Agreed. I feel like technical debt is more of a locus of control issue among developers than a real business concern. The only thing we look at all day is code; therefore, if the project fails, it must be because of the code.


I've worked in the industry as a developer for 12 years and I can't remember any.

I do remember a competitor dying of not releasing their big refactored next version soon enough, and running out of cash.

Spolski tells it better than me:

https://www.joelonsoftware.com/2000/04/06/things-you-should-...


I'm a fan of continuous refactoring, making small improvements to code and environments constantly, rather than trying to do everything all at once. It might not be as satisfying, but it's less risky and a lot more realistic in most work environments.


The problem is when you need to change your "platform".

I worked on a 300k LOC business basic application at one point.

The big question everyone was asking is how do you move to something else? Everyone wanted something else, they started writing new services on top of the old system, they had some ideas on where to go, but it just didn't seem like a gradual rewrite was possible.

And to be honest, a Greenfield rewrite just wouldn't work work for something this size with the resources they had. So it stayed in business basic.


Isn't that the usecase for the Strangler app? https://www.martinfowler.com/bliki/StranglerApplication.html


Not when in 30+ countries with different modifications made in each country


The Firefox rewrite was a success by all measures. Spolsky is wrong on this one, at least with the claims of generality.


Except for one measure: Netscape died as a company. The huge rewrite contributed to killing it. If you don't ship a product (for like 4-6 years?) you're gonna die. Mozilla originally chose the name phoenix, (then firebird to avoid trademark problems, then finally firefox) was chosen because it was a phoenix rising from Netscape's ashes. Its major innovation: It was 'blazing fast' when compared to ie 5.5 / 6. Tabbed browsing was also pretty cool.

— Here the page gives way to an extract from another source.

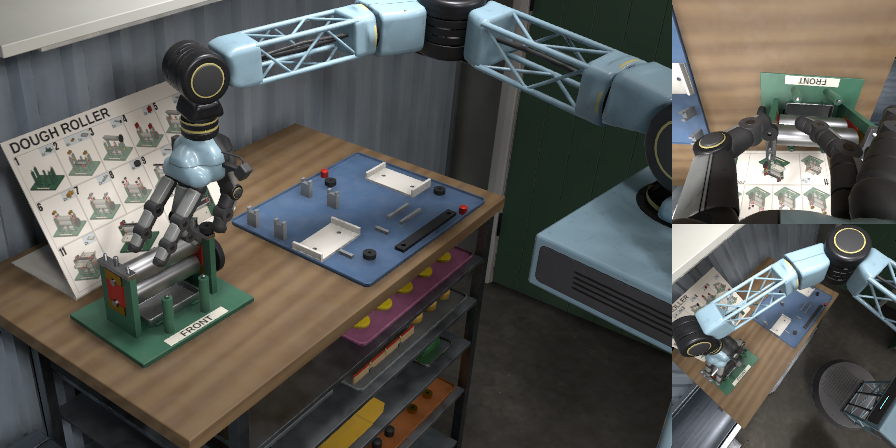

You can learn a lot of lessons from Netscape, but this isn't one of them. Servo is a great example of how a rewrite should / can work. Mozilla hasn't devoted 100% of resources to Servo, but instead is letting servo build all on its own, and someday unclearly defined in the future, the two could merge. (but might not!) It's a separate product, and nobody is pinning all their hopes and dreams on it.


I remember how long it took to release a stable version of Mozilla and Mozilla Phoenix. In the meantime, had to recompile newer releases all the time manually. There was no alternative browser on Linux or *NIX for that matter (OK, macOS still had MSIE).

The successor of Netscape Communicator was Mozilla (IIRC it was just called that, later renamed Mozilla SeaMonkey), and the successor of Netscape Navigator was Mozilla Phoenix (later renamed Mozilla Firebird and eventually Mozilla Firefox). Firefox and Thunderbird were once again separate clients.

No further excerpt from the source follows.